A história da transição energética ganhou mais um capítulo daqueles que mostram que a estrada para a mudança completa da matriz está longe de ser uma linha reta. A União Europeia decidiu rever o plano de proibir novos carros com motor a combustão a partir de 2035 — uma meta que já era vendida como inevitável, quase um ponto final no ciclo do motor tradicional. Agora, o bloco diz que vai considerar melhor os avanços tecnológicos no setor e adotar uma rota mais flexível.
Segundo Apostolos Tzitzikostas, comissário de transportes da UE, a mudança é motivada por novas tecnologias que se desenvolveram muito mais rápido do que o esperado — especialmente combustíveis sintéticos e biocombustíveis. Em entrevista ao jornal alemão Handelsblatt (via Quatro Rodas), o comissário afirmou que a revisão das regras será parte de um pacote maior para “fortalecer a indústria automotiva local” e evitar que as montadoras europeias percam ainda mais espaço para rivais chinesas, que avançam de forma agressiva no mercado global de carros elétricos.
A reviravolta também inclui um foco maior em modelos elétricos de entrada, mais baratos. A UE acredita que ampliar a oferta de veículos acessíveis ajudará a impulsionar a adoção dos EVs, que hoje ainda enfrentam barreiras de preço e infraestrutura — especialmente fora dos grandes centros urbanos.
O recuo chama atenção porque o antigo acordo já estava firmado desde fevereiro de 2023, quando o Parlamento Europeu aprovou uma lei determinando emissões zero para todos os carros de passeio e comerciais leves novos a partir de 2035. Antes disso, haveria uma etapa intermediária em 2030, com redução de 55% das emissões de automóveis e 50% de veículos comerciais leves. Era um plano ambicioso, mas que agora parece menos compatível com o ritmo do mercado e das tecnologias emergentes.
Entre essas tecnologias, os combustíveis sintéticos surgem como protagonistas. O exemplo mais citado é o da usina chilena Haru Oni, parte de um consórcio liderado pela HIF e que conta com gigantes como Porsche, Baker Hughes e AME. Lá, é produzida gasolina sintética cujo CO₂ emitido na queima não aumenta o total de emissões — um ciclo considerado neutro. A BMW também avança nesse campo: seus novos modelos a diesel fabricados na Alemanha já podem rodar com HVO100, um óleo vegetal hidrotratado capaz de reduzir as emissões em até 90%.
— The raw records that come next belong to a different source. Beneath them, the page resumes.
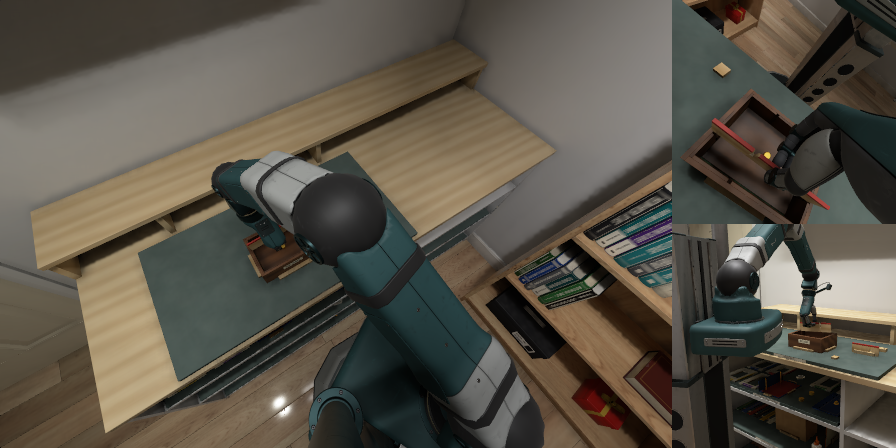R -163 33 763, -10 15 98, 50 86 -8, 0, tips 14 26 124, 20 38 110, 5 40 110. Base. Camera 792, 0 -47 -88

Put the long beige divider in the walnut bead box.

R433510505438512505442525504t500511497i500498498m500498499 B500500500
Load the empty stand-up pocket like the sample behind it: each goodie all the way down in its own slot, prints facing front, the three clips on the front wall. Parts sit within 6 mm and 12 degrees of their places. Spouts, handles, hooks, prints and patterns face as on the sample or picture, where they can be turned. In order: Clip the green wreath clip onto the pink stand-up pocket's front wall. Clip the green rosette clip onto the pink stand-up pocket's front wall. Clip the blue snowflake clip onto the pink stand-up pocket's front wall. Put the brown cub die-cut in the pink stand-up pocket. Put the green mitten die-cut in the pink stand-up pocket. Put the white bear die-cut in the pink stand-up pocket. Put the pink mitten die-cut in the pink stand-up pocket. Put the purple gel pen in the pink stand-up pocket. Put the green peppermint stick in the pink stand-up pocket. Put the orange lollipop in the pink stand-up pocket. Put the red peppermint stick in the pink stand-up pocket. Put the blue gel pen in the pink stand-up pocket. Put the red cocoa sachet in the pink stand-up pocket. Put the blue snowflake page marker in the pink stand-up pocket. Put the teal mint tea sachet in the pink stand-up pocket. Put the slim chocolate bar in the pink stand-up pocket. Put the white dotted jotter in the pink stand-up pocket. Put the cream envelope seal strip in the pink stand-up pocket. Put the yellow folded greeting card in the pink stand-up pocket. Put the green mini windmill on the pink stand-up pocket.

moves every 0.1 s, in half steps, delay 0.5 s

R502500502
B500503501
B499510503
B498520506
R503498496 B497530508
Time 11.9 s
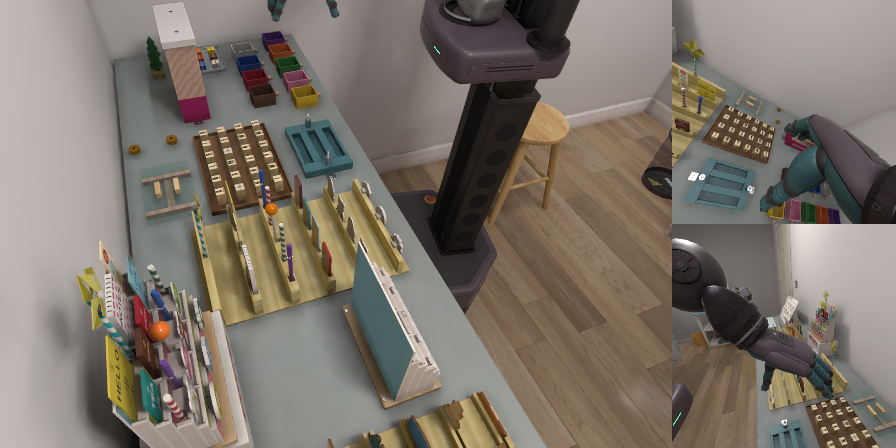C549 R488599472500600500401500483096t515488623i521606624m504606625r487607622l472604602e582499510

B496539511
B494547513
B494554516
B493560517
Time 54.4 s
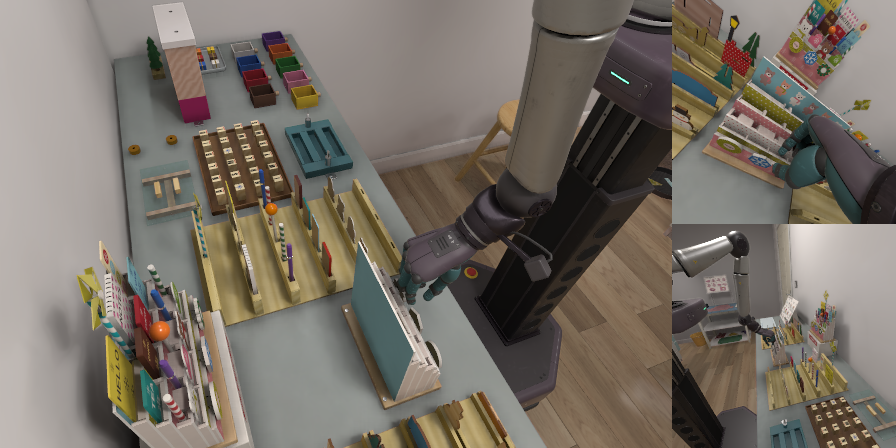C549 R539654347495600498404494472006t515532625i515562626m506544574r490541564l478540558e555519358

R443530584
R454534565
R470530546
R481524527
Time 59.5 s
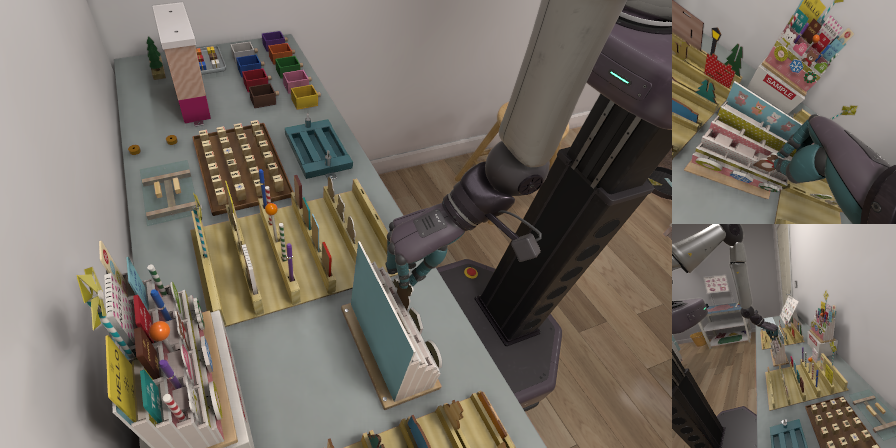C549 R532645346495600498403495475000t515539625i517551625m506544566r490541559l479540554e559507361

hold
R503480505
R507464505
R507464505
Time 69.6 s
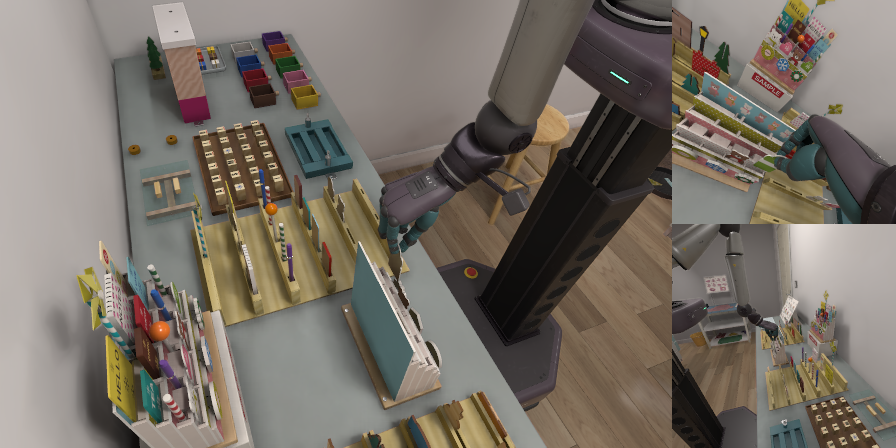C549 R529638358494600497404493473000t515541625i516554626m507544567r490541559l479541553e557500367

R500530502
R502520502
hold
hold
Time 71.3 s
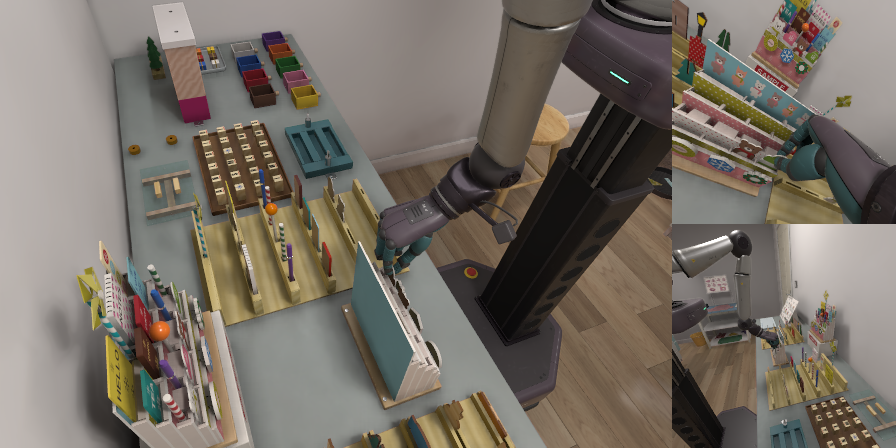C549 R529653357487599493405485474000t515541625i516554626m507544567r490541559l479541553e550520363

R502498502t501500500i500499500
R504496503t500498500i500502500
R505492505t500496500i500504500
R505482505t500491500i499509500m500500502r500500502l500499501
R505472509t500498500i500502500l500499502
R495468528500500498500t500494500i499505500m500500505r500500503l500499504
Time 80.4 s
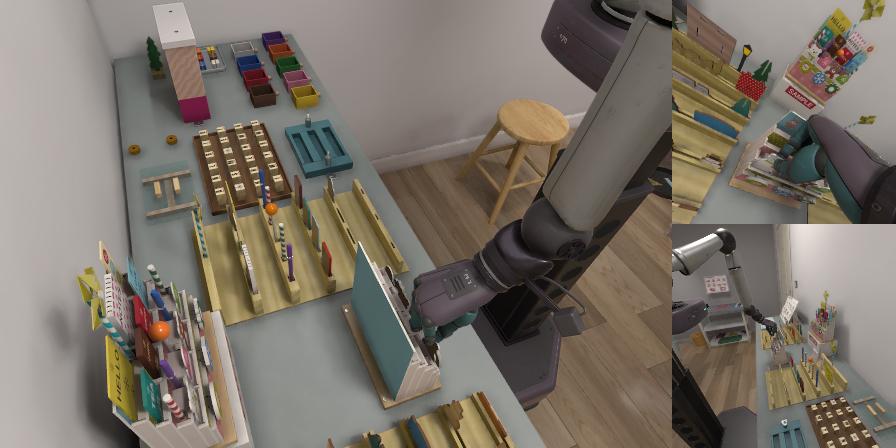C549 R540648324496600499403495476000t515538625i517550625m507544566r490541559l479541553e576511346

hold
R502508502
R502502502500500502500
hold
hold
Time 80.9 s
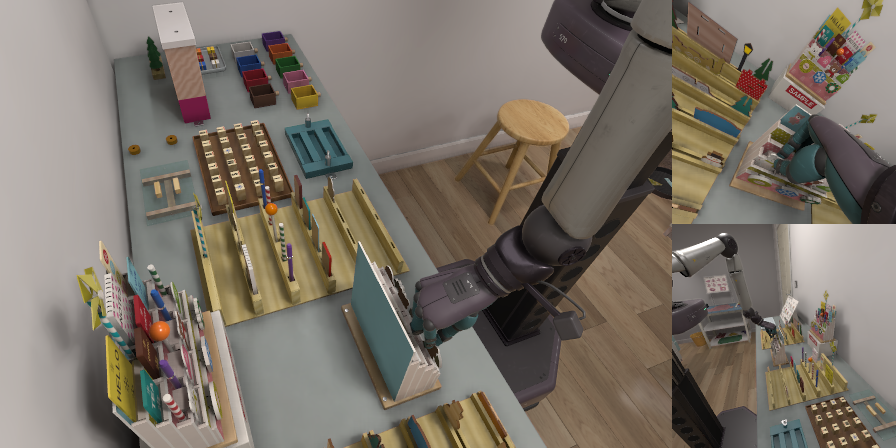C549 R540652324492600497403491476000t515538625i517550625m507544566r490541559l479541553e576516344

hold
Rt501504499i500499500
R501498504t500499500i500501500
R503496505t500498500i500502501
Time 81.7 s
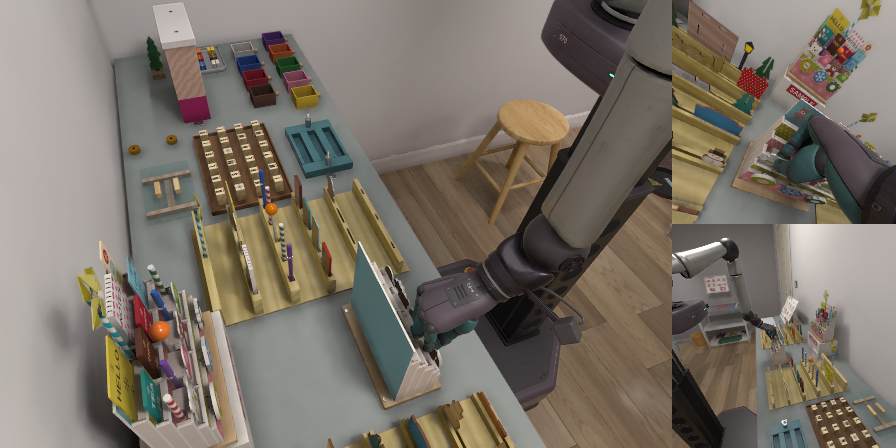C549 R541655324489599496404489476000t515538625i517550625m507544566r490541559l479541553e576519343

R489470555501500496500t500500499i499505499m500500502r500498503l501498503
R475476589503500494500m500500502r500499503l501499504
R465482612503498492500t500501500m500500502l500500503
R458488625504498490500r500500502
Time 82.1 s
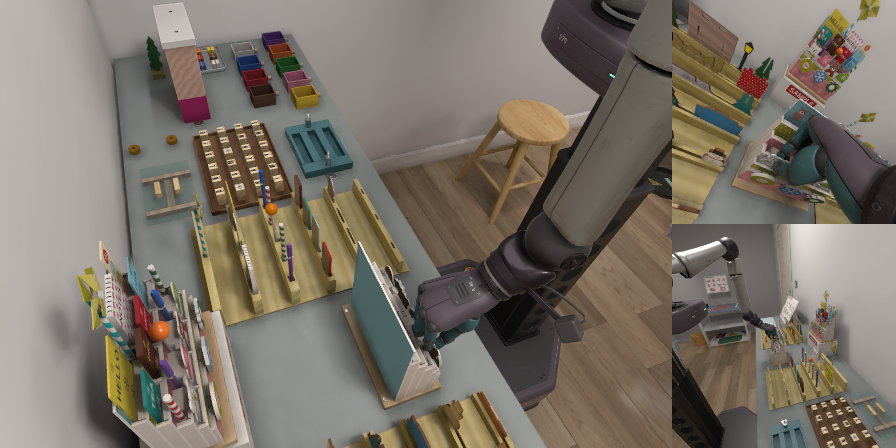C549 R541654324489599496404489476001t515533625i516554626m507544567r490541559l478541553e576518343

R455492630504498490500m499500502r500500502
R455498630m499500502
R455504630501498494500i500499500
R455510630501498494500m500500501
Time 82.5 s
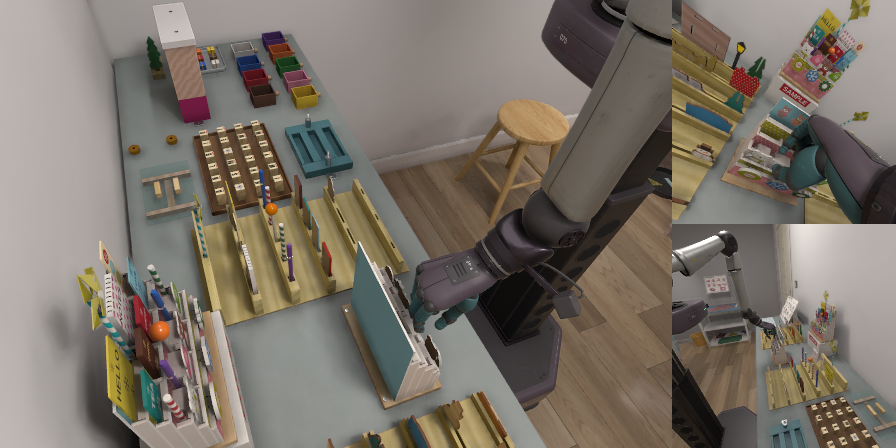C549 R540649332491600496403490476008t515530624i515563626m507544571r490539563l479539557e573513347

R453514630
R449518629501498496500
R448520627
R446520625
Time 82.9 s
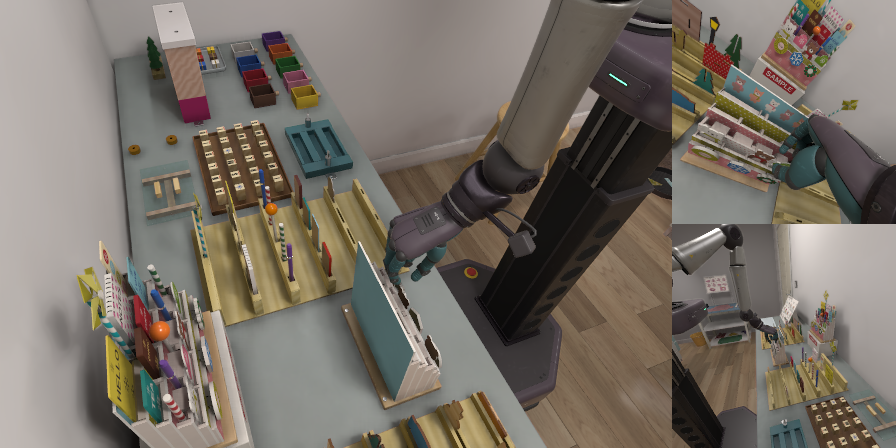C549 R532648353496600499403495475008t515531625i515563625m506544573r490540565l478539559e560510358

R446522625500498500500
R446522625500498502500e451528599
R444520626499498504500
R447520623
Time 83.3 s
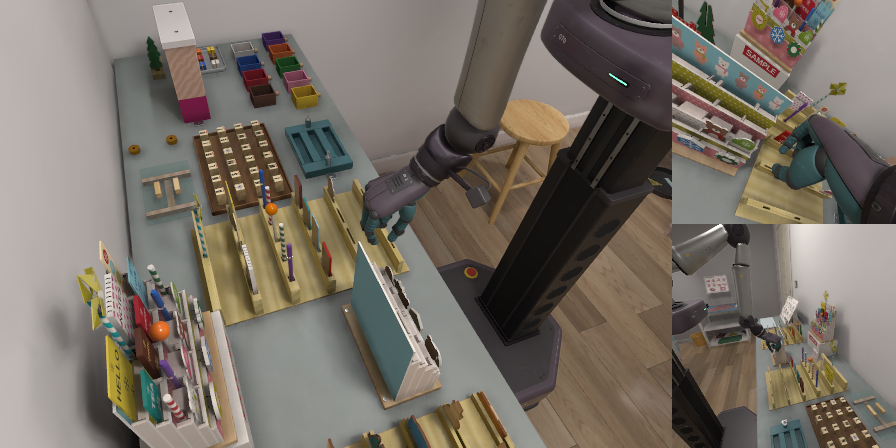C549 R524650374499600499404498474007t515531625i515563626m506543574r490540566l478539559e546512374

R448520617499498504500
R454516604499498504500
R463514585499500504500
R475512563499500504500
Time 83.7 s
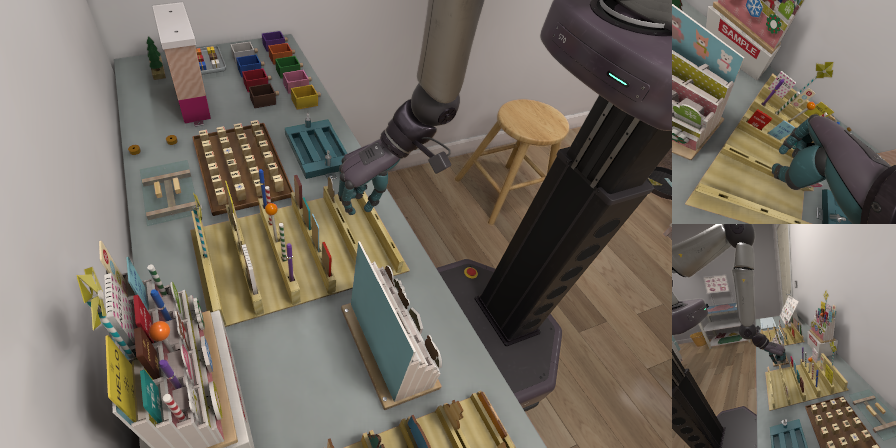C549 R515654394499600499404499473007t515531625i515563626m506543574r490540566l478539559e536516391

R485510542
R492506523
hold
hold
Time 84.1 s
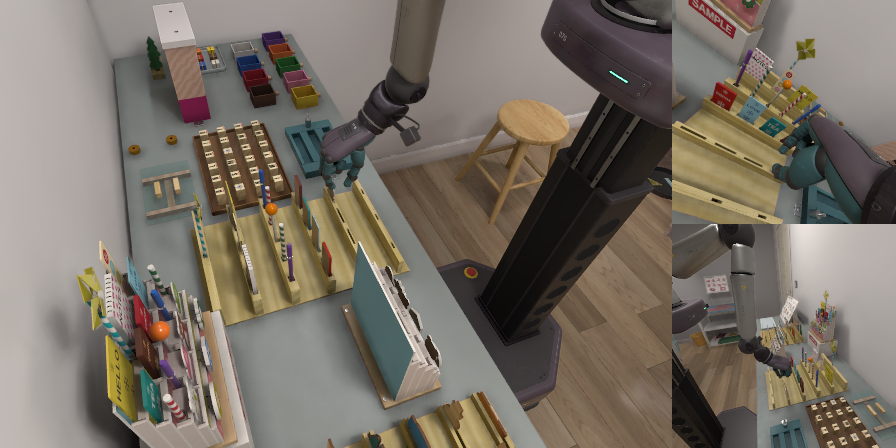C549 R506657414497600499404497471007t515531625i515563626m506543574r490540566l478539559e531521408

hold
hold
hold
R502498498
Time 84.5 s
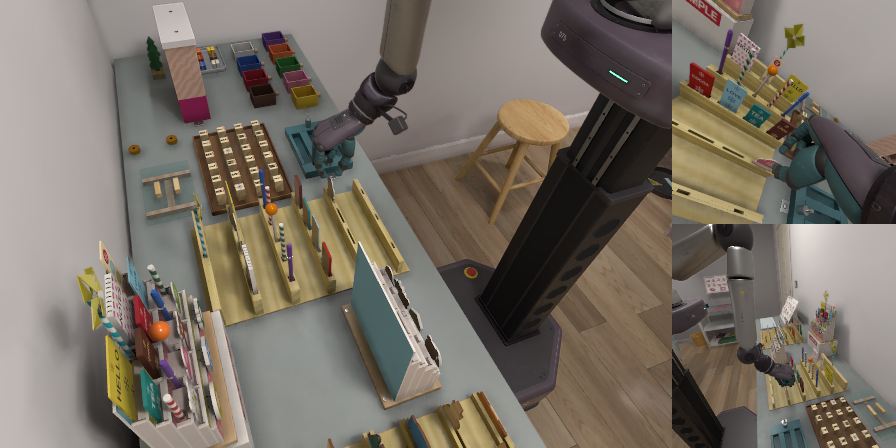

O Brasil também entra nesse mapa energético. O etanol nacional, apontado há décadas como solução de baixo carbono, deve ver sua demanda aumentar até 2,4 vezes até 2040, impulsionado tanto pelo mercado interno quanto por exportações — inclusive para a própria Europa.
No fim das contas, o recuo europeu indica que o futuro do transporte não será dominado por uma única solução. Os elétricos seguem fortes, mas os motores a combustão — renovados por combustíveis mais limpos — ainda têm muito chão pela frente.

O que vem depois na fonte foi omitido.